Howard Chu writes:
For backends that support the olcDbDirectory keyword, we should also define a write-only olcDbMkdir attribute. If it's provided when ldapadd'ing an olcDatabase entry, or when ldapmodifying, then its values are treated as pathnames that we will attempt to create before processing any other parts of the request. This attribute would not be persisted in the cn=config backing store, so it will only take effect on dynamic operations, not when reloading the config on a subsequent startup.
This sounds equivalent to a control, but in a more convenient format Which sounds good to me, but I think this should be visible from the attribute name and maybe OID arc. E.g. names starting with 'olcCtrl'.

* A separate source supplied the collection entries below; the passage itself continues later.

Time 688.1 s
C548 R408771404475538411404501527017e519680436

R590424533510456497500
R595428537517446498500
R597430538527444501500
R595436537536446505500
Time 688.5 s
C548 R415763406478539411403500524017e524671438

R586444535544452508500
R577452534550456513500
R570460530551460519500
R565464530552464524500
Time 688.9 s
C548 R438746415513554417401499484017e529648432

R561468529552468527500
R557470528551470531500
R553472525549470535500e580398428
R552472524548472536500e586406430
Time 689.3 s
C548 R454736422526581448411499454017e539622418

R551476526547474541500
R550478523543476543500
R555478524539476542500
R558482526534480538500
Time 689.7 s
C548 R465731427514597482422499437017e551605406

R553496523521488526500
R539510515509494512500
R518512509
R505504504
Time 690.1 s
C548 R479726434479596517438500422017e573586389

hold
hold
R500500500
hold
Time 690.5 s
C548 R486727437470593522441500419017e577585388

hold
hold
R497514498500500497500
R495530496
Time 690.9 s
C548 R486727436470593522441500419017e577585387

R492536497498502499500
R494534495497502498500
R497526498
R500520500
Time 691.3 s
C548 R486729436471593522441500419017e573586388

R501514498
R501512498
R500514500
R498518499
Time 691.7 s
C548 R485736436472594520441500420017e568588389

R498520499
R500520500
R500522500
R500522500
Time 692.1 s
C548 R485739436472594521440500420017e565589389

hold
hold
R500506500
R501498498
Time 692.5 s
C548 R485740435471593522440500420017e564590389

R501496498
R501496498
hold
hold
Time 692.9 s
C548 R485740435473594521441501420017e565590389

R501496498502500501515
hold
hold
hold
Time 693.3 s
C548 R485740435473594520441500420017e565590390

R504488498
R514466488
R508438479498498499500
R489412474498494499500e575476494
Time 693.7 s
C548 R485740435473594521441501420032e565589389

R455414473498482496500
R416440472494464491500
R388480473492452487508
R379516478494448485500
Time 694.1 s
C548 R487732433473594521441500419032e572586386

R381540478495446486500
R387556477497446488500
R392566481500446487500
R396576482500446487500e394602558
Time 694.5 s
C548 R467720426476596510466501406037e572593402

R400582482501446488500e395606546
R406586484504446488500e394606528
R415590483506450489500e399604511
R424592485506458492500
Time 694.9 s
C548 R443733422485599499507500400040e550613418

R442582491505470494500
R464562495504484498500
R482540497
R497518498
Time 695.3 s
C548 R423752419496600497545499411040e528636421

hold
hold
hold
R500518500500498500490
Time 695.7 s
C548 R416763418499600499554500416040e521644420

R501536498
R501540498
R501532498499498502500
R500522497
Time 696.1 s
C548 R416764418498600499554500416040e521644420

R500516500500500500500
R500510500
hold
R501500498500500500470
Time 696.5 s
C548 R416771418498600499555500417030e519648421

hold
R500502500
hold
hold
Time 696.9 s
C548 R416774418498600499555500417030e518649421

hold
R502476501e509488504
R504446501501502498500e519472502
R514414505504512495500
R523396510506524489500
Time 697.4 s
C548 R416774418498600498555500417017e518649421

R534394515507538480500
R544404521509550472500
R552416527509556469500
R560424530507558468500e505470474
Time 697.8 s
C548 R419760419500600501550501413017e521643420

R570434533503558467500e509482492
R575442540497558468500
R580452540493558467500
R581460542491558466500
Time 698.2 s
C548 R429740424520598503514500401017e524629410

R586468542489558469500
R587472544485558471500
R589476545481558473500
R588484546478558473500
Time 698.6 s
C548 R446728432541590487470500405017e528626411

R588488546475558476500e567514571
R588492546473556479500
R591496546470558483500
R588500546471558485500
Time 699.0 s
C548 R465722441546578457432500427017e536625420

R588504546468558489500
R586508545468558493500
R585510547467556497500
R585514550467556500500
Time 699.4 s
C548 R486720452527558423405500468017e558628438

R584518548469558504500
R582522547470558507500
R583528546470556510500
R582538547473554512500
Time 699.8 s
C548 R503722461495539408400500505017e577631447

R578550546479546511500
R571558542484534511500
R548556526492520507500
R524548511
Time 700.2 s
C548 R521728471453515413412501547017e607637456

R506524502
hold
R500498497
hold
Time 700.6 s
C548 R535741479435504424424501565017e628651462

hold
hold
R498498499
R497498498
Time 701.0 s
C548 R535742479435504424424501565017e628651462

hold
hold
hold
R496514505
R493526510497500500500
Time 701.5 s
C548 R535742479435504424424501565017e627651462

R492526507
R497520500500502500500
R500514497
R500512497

I'm not quite sure why not persist it, however. auto-mkdir during a possibly failed attempt to load a config would be excessive, but the mkdirs could be delayed until the new database is opened.
Actually, there could be an ;openldap-ephemeral option which (if supported for an attribute+backend) would prevent it from being stored.
It may still be worthwhile to provide a global setting defining the filesystem locations that are allowed to be used. (Of course, anyone with back-config's rootdn credentials can set it to anything they want, anyway.)
Well, I still think that "of course" part would make more sense if it was reversed. A small metaconfig file outside slapd, which would be unavailable or read-only under cn=config. Though that doesn't preclude another meatconfig level which can be written via cn=config.